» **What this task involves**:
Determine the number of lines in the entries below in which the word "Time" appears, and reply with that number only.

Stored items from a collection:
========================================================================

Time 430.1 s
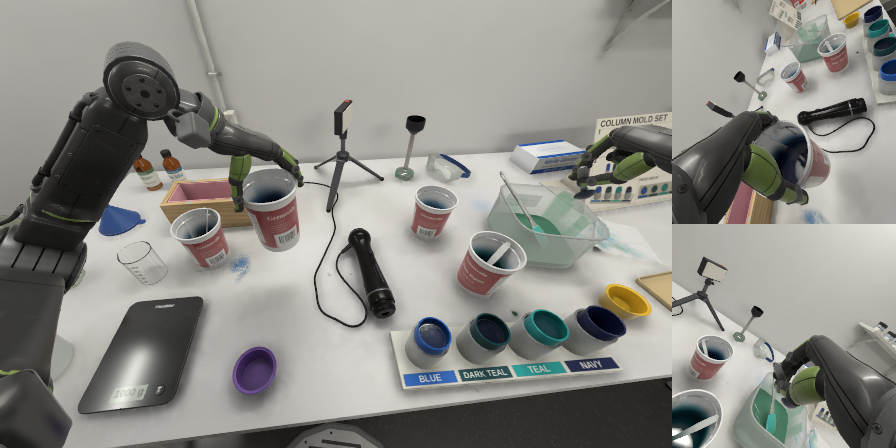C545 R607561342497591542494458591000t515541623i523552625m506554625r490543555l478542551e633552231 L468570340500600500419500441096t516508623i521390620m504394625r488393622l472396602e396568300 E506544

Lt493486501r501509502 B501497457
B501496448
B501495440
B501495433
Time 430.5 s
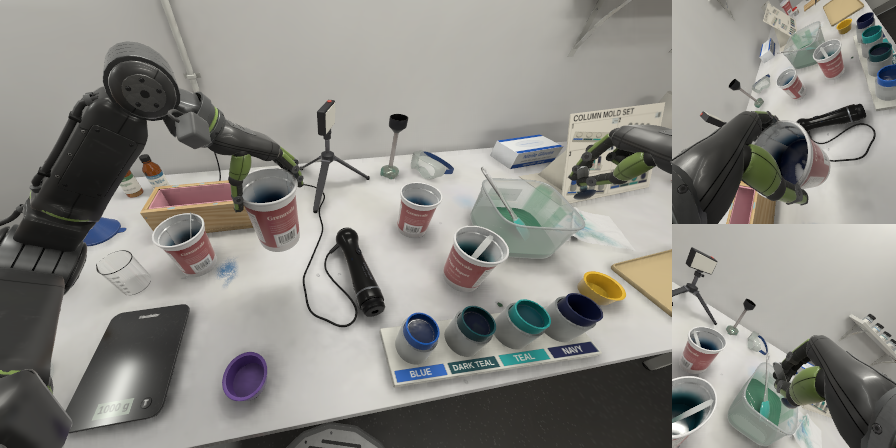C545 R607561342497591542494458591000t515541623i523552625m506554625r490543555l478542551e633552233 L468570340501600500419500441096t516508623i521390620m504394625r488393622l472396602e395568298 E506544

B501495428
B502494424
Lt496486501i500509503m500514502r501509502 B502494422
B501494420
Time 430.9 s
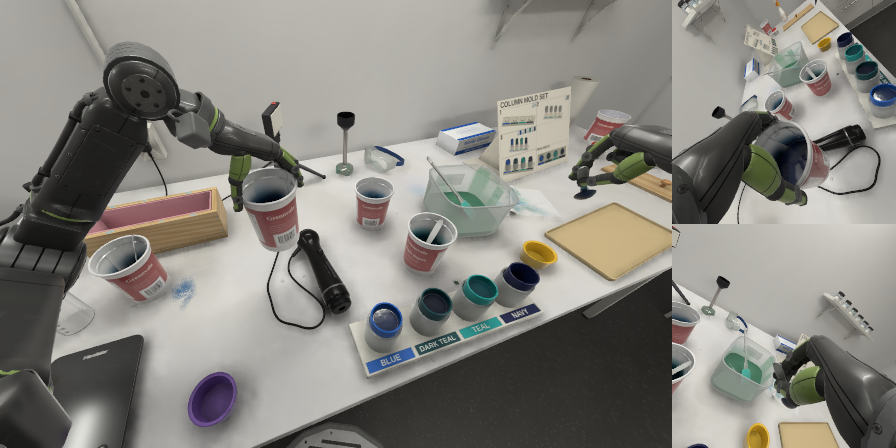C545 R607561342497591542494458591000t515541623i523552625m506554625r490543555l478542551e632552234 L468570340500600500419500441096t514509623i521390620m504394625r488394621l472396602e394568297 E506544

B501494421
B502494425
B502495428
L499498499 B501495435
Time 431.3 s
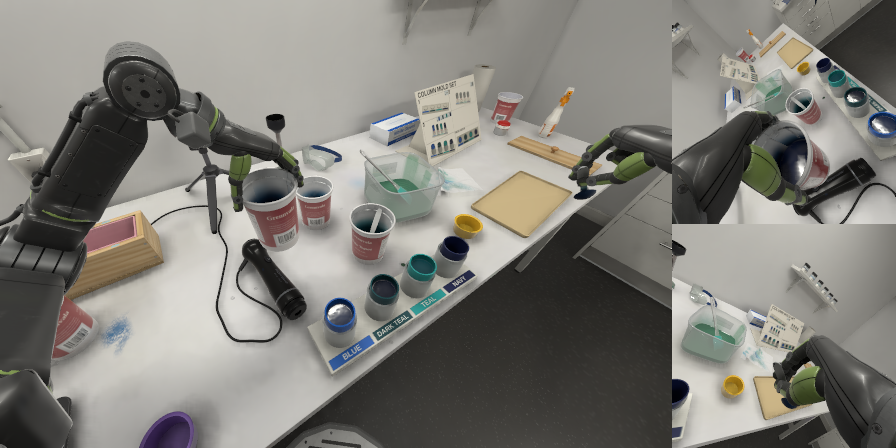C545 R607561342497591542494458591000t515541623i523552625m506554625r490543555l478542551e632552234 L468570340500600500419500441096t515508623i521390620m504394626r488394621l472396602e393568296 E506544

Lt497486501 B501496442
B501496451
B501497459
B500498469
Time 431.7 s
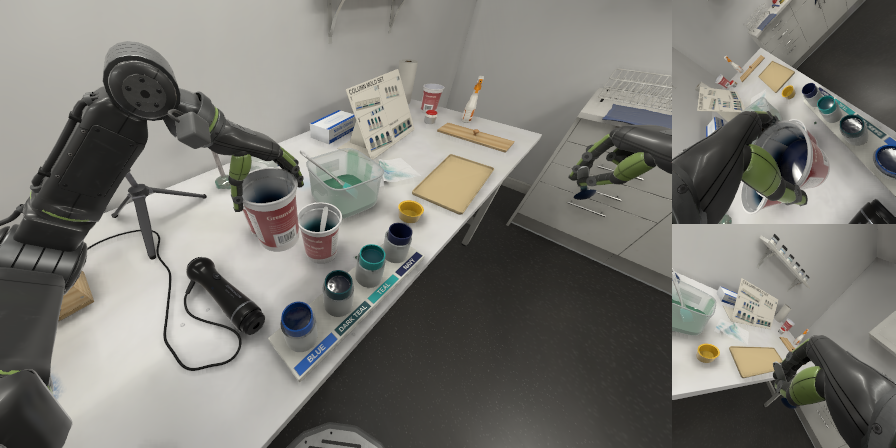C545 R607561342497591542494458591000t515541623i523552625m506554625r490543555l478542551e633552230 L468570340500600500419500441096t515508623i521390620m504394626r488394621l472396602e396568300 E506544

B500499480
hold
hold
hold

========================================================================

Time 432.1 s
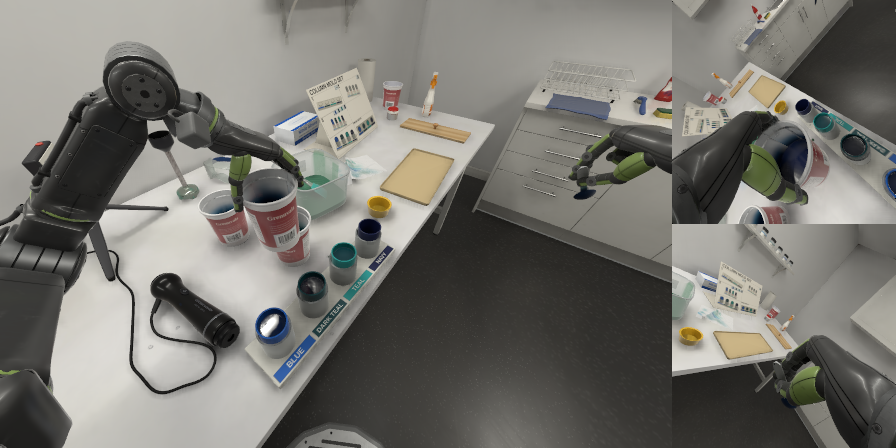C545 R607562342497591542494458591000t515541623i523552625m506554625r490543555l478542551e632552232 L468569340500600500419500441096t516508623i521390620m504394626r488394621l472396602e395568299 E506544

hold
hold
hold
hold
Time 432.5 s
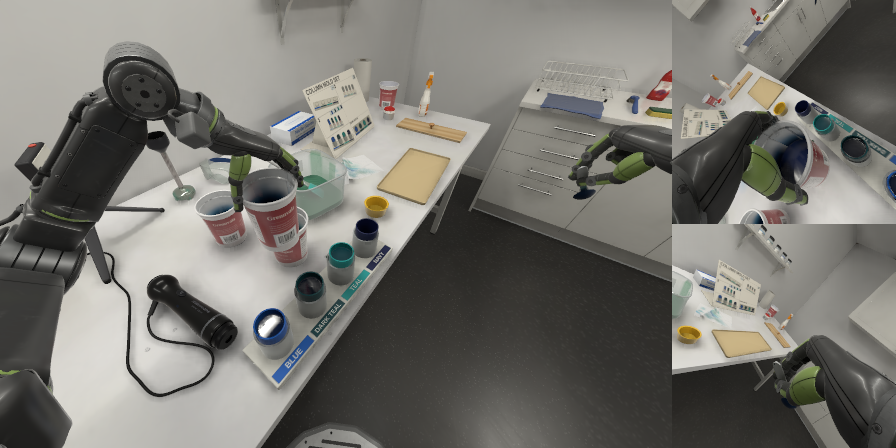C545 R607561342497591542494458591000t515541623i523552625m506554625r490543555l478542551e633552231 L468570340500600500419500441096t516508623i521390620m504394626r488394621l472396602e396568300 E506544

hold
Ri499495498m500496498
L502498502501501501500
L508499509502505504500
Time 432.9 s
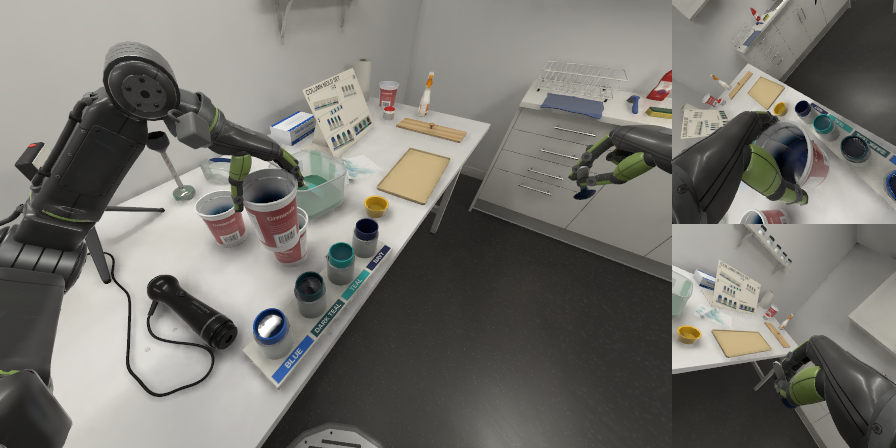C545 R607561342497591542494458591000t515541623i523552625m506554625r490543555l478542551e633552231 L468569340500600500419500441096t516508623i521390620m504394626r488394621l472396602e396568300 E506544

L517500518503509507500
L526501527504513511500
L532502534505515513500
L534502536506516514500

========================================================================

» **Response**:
8